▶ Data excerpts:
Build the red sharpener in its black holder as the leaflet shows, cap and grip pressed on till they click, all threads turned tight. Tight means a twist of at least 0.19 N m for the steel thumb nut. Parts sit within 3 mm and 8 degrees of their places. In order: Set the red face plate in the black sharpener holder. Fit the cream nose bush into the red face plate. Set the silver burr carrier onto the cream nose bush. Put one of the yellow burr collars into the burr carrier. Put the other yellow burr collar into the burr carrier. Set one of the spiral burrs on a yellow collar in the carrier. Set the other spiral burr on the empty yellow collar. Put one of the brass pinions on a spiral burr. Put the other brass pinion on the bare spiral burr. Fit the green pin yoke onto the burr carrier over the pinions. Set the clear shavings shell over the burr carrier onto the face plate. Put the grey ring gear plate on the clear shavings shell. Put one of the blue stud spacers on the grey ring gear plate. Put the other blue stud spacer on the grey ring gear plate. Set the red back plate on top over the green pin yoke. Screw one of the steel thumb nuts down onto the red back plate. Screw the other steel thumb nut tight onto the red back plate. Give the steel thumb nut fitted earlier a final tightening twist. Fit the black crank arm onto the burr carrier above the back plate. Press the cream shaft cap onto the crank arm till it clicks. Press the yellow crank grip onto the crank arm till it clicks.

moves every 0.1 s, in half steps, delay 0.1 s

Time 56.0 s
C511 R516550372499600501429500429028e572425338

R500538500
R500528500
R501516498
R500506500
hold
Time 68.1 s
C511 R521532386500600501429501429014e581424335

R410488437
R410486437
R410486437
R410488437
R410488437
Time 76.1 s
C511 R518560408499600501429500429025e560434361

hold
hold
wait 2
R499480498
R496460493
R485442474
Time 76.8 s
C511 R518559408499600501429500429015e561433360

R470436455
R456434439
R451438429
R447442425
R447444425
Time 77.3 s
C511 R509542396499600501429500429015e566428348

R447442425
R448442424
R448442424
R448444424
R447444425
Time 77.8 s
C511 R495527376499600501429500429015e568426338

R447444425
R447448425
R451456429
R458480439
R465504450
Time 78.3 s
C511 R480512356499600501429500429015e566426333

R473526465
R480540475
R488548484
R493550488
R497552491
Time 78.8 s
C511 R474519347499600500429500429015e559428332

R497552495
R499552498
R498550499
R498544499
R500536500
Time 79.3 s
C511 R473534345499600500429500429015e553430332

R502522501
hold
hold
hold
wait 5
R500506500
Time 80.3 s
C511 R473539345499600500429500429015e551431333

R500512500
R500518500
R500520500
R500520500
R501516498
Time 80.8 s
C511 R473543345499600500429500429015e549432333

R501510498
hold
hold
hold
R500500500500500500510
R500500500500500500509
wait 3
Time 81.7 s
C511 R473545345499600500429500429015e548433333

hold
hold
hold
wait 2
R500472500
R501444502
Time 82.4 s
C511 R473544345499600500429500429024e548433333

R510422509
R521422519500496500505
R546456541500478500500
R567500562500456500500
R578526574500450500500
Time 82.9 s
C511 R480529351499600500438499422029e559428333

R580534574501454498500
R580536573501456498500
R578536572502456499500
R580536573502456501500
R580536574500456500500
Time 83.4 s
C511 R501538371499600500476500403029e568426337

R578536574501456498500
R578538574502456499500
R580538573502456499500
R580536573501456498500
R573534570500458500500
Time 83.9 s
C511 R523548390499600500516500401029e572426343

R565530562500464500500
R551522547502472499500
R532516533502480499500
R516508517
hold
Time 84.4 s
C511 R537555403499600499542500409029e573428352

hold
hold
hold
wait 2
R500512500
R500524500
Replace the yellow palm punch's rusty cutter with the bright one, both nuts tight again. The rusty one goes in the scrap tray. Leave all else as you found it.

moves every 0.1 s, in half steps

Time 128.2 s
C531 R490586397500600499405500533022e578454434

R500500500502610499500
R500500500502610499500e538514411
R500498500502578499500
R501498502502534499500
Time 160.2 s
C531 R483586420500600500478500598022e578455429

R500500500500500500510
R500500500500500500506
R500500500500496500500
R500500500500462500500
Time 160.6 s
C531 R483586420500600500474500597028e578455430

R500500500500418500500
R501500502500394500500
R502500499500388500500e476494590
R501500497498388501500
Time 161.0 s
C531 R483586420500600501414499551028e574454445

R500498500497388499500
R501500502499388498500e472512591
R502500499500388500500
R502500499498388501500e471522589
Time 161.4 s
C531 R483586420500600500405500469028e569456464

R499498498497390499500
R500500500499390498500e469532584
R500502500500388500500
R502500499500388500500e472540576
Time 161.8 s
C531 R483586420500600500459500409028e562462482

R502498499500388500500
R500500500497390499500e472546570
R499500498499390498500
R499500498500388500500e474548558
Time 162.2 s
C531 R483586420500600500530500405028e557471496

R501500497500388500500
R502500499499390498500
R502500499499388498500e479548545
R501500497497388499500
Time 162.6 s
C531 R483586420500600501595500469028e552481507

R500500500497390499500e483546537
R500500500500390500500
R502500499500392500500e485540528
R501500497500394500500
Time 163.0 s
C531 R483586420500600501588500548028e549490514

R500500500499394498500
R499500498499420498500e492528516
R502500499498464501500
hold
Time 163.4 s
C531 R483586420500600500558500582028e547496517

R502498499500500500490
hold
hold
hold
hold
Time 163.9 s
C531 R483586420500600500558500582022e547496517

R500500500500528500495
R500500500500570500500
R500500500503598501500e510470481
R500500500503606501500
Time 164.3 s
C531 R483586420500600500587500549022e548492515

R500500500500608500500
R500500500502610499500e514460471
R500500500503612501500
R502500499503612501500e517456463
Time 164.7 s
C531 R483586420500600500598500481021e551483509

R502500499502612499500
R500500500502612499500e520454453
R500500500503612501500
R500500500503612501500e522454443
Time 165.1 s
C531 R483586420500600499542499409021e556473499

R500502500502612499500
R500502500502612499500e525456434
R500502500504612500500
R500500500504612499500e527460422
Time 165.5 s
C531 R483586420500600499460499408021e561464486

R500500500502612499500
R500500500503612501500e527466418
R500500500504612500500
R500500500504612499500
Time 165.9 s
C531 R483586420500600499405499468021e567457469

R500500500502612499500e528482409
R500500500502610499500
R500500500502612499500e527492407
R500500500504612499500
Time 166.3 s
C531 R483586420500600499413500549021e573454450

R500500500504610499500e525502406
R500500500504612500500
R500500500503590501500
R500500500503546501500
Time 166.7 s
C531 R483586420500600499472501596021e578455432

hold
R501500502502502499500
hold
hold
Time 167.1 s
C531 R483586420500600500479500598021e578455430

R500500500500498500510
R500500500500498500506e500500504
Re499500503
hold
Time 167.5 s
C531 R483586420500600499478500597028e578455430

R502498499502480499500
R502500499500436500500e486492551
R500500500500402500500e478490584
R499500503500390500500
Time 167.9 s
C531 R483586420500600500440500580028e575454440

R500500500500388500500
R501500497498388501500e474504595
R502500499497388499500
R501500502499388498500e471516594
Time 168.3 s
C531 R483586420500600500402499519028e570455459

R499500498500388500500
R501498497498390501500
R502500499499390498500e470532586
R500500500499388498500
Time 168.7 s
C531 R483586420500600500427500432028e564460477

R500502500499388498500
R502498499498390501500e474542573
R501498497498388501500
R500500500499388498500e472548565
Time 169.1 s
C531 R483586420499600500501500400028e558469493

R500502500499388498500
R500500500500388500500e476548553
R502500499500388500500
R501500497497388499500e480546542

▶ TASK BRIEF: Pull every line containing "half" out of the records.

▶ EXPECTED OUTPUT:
moves every 0.1 s, in half steps, delay 0.1 s
moves every 0.1 s, in half steps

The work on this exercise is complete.